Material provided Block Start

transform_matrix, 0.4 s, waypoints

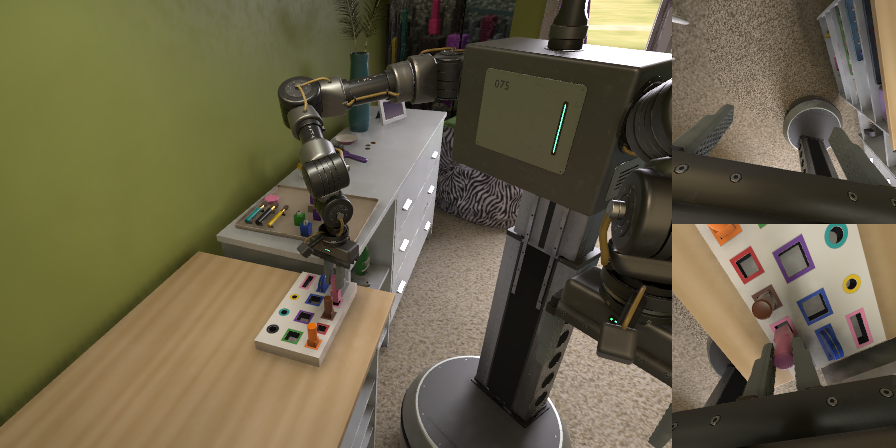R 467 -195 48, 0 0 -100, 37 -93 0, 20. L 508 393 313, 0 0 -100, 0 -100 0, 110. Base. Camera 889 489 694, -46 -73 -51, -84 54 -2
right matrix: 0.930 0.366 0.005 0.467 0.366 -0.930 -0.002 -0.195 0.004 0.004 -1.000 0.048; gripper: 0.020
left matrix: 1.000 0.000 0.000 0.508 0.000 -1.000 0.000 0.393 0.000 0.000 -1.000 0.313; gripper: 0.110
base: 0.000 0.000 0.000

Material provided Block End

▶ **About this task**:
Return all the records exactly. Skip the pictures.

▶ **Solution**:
transform_matrix, 0.4 s, waypoints

R 467 -195 48, 0 0 -100, 37 -93 0, 20. L 508 393 313, 0 0 -100, 0 -100 0, 110. Base. Camera 889 489 694, -46 -73 -51, -84 54 -2
right matrix: 0.930 0.366 0.005 0.467 0.366 -0.930 -0.002 -0.195 0.004 0.004 -1.000 0.048; gripper: 0.020
left matrix: 1.000 0.000 0.000 0.508 0.000 -1.000 0.000 0.393 0.000 0.000 -1.000 0.313; gripper: 0.110
base: 0.000 0.000 0.000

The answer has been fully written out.